The Four Stages of Endometriosis

A system of classification or staging of endometriosis is useful in order to better describe the disease, develop better diagnostic modalities and treatments as well as to enhance research and standardize communication between scientists and health professionals.

Endometriosis appears in many different forms with a wide variety of clinical presentations depending on the extension of the disease, organs affected and individual circumstances. Therefore a unified consensus classification system for the stages of the disease is not a simple task.

The system is divided into four stages or grades according to the number of lesions and depth of infiltration: minimal stage (I), mild stage (II), moderate stage (III) and severe stage (IV). The system allows for a way to numerically scale the disease. A score of 15 or less indicates minimal or mild disease. A score of 16 or higher may indicate moderate or severe disease. As mentioned before, the severity or the score of the disease does not necessarily correlate to the level of pain or presence of other symptoms.

Key Terms Involved in the I–IV Staging System

The ASRM defines the following terms:

•Endometriosis implants: These are endometrial cells, which typically grow inside of the uterus, that grow and spread outside of the uterus. Endometrial lesions are generally small and flat.


•Endometrial adhesion’s: These are clusters of fibrous tissue that form in bands. Endometrial adhesion’s can bind organs together. Typically, those include the abdominal and pelvic organs.

•Ovarian endometriomas: Also known as chocolate cysts, these blood-filled cysts turn brown over time. The cysts grown on the ovaries endometrial cells spread and grow there.

Filmy adhesion’s: Thin bands of scar tissue that form in response to the body’s attempts to protect itself from the inflammation caused by endometriosis.(They can also form because of the surgeries used to diagnose and treat it.)

Adhesion’s tend to make organs to stick together, which can cause sharp, stabbing pain, as well as other symptoms depending on their location. For example, when on the reproductive organs, adhesion’s can make it harder for someone to get pregnant. Adhesion’s on the bowel may lead to gastrointestinal symptoms, such as nausea.

Stage 1 Endometriosis

Stage 1, or “minimal” endometriosis, is used for cases that:

•Involve few small and superficial endometrial growths.
•Have growths on organs or the tissue that lines the pelvis and abdominal cavity.
•Show minimal or no scar tissue.

There a few small implants or small wounds or lesions. They may be found on your organs or the tissue lining your pelvis or abdomen. There’s little to no scar tissue.

Stage 2 Endometriosis

Stage 2 endometriosis defines “mild disease.”

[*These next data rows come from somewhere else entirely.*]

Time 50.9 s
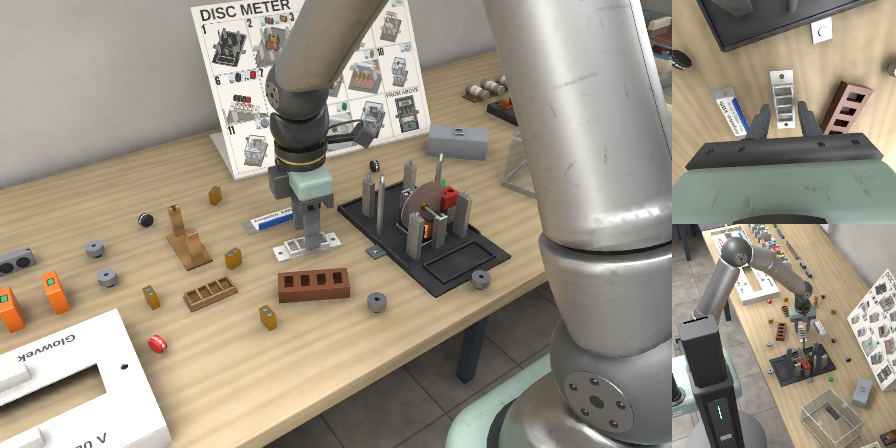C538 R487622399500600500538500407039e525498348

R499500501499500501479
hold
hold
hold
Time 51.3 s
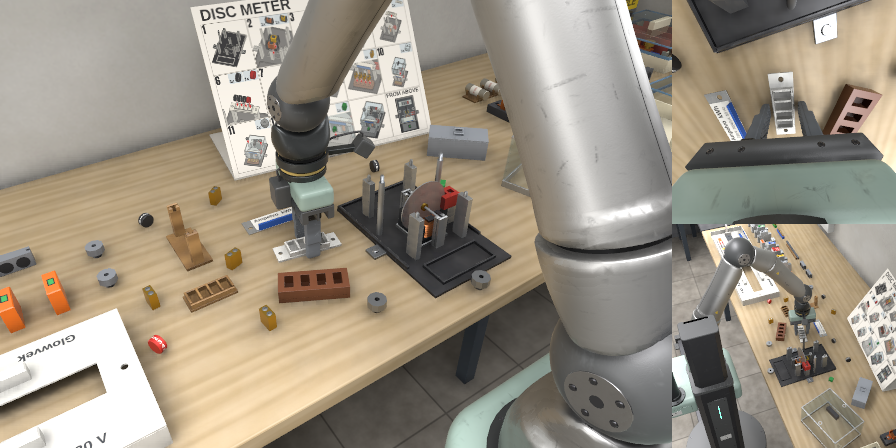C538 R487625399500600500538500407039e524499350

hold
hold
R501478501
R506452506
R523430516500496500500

•More implants than in stage 1
•Deeper implants than in stage 1
•Possible scar tissue, but no signs of active inflammation.

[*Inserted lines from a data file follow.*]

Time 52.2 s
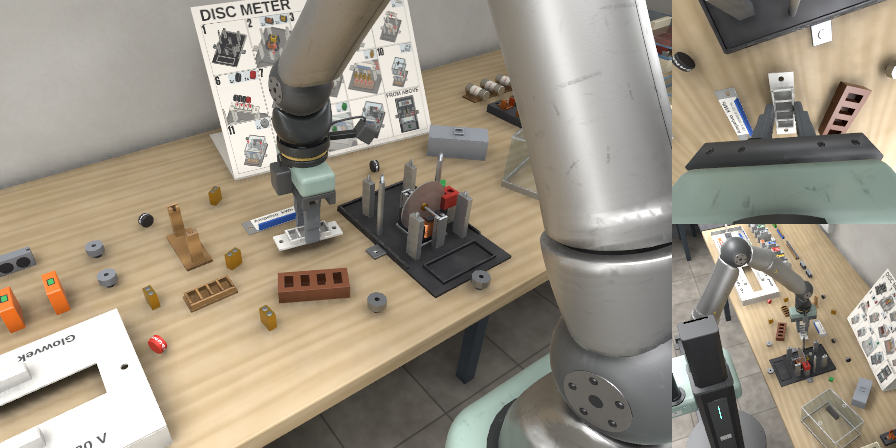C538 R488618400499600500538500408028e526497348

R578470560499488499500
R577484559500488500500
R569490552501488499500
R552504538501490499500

At this stage, there is evidence of: More implants than in stage 1. They’re also deeper in the tissue, and there may be some scar tissue.

Stage 3 Endometriosis

•Cysts (ovarian endometriosis) in at least one of the ovaries
•Filmy adhesion’s (in some cases)
•Many deep endometrial implants.

This is also known as moderate endometriosis. With stage III, deep implants are present. Also, adhesion’s may be dense instead of filmy and thin. As a result, endometriosis is more widespread than in Stage II.

Stage 4 Endometriosis

Stage 4 endometriosis is the most severe. At this stage, there are:

•A large number of cysts
•Severe adhesion’s

This is also known as severe endometriosis. With stage IV, deep implants and dense adhesion’s are present. There may be superficial endometriosis and filmy adhesion’s, but the disease is more widespread than in Stage III.

While staging endometriosis is comparatively straightforward, diagnosing endometriosis in the first place can be challenging. This is partly because many common symptoms, such as pelvic and abdominal pain, can be caused by other health conditions,

Although endometriosis currently has no cure, therapies can help individuals manage their symptoms. Fertility specialists personalize their treatment plans for each patient. Treatments are generally the same regardless of the stage of the illness.